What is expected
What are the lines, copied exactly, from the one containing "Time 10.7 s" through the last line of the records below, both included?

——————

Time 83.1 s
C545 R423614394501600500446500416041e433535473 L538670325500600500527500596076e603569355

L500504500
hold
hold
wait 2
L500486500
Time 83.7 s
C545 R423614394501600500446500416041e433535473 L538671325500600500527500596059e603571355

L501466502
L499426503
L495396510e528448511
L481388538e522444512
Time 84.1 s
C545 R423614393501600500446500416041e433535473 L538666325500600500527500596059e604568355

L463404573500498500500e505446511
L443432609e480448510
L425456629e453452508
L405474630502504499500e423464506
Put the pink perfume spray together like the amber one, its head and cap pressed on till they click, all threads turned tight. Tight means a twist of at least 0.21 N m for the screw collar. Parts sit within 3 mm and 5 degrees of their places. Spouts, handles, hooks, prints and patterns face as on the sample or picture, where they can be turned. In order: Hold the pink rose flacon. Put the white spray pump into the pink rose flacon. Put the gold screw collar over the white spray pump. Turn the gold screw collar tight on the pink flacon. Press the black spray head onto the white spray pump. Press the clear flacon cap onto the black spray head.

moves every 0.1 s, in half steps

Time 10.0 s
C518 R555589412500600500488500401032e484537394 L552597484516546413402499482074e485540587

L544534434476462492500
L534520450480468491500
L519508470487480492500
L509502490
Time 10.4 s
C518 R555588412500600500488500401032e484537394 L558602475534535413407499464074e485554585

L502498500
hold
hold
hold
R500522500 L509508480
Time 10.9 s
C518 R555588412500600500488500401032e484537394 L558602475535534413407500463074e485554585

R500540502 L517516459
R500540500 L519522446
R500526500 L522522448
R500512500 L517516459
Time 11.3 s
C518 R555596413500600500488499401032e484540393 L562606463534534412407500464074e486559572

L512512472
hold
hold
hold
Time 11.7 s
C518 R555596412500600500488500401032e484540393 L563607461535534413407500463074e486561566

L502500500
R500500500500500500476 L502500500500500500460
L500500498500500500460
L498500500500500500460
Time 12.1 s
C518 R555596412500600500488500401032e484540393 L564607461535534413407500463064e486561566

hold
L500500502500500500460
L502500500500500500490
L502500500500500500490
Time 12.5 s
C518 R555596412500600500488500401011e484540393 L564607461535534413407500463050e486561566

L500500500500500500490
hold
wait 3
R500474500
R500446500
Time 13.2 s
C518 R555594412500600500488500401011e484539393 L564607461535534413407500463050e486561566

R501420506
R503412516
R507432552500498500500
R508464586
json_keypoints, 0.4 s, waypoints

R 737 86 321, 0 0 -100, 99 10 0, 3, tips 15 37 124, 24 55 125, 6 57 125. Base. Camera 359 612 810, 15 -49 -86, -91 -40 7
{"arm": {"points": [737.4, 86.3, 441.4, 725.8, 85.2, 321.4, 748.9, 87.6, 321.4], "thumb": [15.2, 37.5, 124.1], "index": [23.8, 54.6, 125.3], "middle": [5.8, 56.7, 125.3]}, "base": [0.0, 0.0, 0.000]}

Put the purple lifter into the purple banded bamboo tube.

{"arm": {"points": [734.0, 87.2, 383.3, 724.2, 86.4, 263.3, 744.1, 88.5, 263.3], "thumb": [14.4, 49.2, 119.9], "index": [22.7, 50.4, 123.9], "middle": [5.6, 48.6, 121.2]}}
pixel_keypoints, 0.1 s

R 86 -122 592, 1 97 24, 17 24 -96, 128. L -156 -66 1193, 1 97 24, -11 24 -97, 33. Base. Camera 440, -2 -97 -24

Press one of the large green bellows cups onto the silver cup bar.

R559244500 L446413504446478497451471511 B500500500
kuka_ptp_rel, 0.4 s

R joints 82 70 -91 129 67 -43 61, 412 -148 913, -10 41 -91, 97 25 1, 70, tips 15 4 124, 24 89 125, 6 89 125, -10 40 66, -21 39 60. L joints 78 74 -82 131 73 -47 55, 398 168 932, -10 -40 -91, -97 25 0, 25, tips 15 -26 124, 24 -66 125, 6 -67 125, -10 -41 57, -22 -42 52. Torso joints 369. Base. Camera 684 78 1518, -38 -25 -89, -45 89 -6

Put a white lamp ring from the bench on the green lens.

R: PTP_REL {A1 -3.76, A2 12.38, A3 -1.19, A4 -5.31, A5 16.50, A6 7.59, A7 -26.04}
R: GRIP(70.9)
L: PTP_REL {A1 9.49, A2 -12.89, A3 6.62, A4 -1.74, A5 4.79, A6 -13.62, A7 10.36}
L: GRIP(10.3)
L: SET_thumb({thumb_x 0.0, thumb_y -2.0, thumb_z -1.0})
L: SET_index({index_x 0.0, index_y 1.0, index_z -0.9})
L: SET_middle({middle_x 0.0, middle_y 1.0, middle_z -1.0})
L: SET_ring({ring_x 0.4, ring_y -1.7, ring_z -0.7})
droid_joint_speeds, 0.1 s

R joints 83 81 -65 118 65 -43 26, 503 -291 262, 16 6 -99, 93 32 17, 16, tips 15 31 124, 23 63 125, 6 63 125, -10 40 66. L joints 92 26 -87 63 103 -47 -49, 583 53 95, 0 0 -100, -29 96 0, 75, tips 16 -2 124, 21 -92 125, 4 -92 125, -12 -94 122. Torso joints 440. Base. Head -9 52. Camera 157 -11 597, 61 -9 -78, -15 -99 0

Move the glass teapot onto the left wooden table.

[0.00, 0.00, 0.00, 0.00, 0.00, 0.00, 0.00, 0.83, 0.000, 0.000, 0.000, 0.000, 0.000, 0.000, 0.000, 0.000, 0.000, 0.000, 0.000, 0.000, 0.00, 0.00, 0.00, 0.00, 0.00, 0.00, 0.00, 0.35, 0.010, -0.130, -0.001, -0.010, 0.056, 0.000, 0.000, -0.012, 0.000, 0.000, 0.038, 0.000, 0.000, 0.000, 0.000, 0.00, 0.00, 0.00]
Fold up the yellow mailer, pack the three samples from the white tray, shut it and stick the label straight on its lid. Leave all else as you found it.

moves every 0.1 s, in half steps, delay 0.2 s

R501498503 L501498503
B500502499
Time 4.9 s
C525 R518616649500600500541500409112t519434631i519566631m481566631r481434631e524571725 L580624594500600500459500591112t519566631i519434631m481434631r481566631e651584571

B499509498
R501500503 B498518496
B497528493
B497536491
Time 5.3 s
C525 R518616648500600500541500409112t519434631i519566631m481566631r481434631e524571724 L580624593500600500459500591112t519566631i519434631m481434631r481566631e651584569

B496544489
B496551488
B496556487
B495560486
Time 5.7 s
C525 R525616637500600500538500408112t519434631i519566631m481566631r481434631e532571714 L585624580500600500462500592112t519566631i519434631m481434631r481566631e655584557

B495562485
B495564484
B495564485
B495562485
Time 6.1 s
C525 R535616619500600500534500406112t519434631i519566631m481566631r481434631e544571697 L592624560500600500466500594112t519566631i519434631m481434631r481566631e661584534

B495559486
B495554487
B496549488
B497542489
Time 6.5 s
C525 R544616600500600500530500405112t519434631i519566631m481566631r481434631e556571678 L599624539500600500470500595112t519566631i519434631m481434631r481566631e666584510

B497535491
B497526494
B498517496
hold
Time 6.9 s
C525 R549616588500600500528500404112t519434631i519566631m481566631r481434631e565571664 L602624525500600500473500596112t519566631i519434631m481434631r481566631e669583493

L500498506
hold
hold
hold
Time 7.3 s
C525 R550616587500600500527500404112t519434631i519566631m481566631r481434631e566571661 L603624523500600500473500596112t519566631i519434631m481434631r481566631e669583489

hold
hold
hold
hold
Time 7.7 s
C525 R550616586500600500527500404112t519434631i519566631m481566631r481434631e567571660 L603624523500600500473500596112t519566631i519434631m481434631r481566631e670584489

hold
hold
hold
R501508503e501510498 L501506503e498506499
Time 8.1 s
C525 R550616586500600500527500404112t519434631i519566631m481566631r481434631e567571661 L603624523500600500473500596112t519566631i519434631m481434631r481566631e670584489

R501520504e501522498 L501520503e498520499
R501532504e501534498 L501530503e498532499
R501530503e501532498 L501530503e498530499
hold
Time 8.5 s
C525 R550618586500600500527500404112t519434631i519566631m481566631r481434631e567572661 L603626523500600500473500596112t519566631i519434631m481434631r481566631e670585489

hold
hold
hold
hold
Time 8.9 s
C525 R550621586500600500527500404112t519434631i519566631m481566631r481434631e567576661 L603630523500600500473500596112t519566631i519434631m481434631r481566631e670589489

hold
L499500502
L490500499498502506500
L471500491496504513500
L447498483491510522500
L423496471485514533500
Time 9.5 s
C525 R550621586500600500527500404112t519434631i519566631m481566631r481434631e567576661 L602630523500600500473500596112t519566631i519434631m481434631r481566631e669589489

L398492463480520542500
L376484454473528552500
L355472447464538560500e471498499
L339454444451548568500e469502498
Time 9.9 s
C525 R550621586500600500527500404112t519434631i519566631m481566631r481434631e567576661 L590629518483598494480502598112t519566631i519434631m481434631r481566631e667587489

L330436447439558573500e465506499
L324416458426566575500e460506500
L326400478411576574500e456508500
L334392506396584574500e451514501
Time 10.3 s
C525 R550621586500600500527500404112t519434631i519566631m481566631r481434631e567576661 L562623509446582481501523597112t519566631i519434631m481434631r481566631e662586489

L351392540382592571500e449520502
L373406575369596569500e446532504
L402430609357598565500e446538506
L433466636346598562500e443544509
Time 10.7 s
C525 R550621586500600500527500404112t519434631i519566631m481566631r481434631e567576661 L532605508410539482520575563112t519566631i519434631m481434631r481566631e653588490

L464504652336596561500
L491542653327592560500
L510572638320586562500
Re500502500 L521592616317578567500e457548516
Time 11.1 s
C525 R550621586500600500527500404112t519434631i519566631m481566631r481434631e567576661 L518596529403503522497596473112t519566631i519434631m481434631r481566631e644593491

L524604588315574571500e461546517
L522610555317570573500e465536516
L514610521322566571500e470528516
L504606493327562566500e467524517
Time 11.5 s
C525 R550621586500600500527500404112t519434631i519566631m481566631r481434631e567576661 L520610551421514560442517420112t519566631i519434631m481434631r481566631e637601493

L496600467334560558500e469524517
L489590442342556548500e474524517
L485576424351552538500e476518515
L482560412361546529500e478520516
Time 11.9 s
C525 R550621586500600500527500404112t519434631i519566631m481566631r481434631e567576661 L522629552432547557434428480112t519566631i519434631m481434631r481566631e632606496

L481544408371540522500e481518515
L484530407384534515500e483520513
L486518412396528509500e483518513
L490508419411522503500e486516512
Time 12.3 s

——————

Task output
Time 10.7 s
C525 R550621586500600500527500404112t519434631i519566631m481566631r481434631e567576661 L532605508410539482520575563112t519566631i519434631m481434631r481566631e653588490

L464504652336596561500
L491542653327592560500
L510572638320586562500
Re500502500 L521592616317578567500e457548516
Time 11.1 s
C525 R550621586500600500527500404112t519434631i519566631m481566631r481434631e567576661 L518596529403503522497596473112t519566631i519434631m481434631r481566631e644593491

L524604588315574571500e461546517
L522610555317570573500e465536516
L514610521322566571500e470528516
L504606493327562566500e467524517
Time 11.5 s
C525 R550621586500600500527500404112t519434631i519566631m481566631r481434631e567576661 L520610551421514560442517420112t519566631i519434631m481434631r481566631e637601493

L496600467334560558500e469524517
L489590442342556548500e474524517
L485576424351552538500e476518515
L482560412361546529500e478520516
Time 11.9 s
C525 R550621586500600500527500404112t519434631i519566631m481566631r481434631e567576661 L522629552432547557434428480112t519566631i519434631m481434631r481566631e632606496

L481544408371540522500e481518515
L484530407384534515500e483520513
L486518412396528509500e483518513
L490508419411522503500e486516512
Time 12.3 s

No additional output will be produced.